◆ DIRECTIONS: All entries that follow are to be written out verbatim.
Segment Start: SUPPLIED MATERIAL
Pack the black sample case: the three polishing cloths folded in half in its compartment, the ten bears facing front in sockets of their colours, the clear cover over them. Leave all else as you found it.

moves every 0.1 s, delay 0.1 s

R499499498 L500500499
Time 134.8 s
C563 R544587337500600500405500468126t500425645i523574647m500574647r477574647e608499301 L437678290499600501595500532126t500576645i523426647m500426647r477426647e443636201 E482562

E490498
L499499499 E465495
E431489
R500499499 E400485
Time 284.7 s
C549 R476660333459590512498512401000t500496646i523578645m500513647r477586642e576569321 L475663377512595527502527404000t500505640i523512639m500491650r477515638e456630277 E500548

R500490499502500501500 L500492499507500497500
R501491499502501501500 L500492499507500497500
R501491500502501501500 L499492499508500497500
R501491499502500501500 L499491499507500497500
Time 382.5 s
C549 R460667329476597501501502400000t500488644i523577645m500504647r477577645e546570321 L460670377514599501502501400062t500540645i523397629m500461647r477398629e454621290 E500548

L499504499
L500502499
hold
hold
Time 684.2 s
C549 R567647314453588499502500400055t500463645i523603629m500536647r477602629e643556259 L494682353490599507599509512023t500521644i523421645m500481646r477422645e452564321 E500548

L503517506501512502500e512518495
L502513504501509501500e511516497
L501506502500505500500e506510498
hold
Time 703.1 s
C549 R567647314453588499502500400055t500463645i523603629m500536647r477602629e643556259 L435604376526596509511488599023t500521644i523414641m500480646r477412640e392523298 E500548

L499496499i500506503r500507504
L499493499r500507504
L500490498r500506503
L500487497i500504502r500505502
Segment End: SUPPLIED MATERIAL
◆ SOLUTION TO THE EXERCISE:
Pack the black sample case: the three polishing cloths folded in half in its compartment, the ten bears facing front in sockets of their colours, the clear cover over them. Leave all else as you found it.

moves every 0.1 s, delay 0.1 s

R499499498 L500500499
Time 134.8 s
C563 R544587337500600500405500468126t500425645i523574647m500574647r477574647e608499301 L437678290499600501595500532126t500576645i523426647m500426647r477426647e443636201 E482562

E490498
L499499499 E465495
E431489
R500499499 E400485
Time 284.7 s
C549 R476660333459590512498512401000t500496646i523578645m500513647r477586642e576569321 L475663377512595527502527404000t500505640i523512639m500491650r477515638e456630277 E500548

R500490499502500501500 L500492499507500497500
R501491499502501501500 L500492499507500497500
R501491500502501501500 L499492499508500497500
R501491499502500501500 L499491499507500497500
Time 382.5 s
C549 R460667329476597501501502400000t500488644i523577645m500504647r477577645e546570321 L460670377514599501502501400062t500540645i523397629m500461647r477398629e454621290 E500548

L499504499
L500502499
hold
hold
Time 684.2 s
C549 R567647314453588499502500400055t500463645i523603629m500536647r477602629e643556259 L494682353490599507599509512023t500521644i523421645m500481646r477422645e452564321 E500548

L503517506501512502500e512518495
L502513504501509501500e511516497
L501506502500505500500e506510498
hold
Time 703.1 s
C549 R567647314453588499502500400055t500463645i523603629m500536647r477602629e643556259 L435604376526596509511488599023t500521644i523414641m500480646r477412640e392523298 E500548

L499496499i500506503r500507504
L499493499r500507504
L500490498r500506503
L500487497i500504502r500505502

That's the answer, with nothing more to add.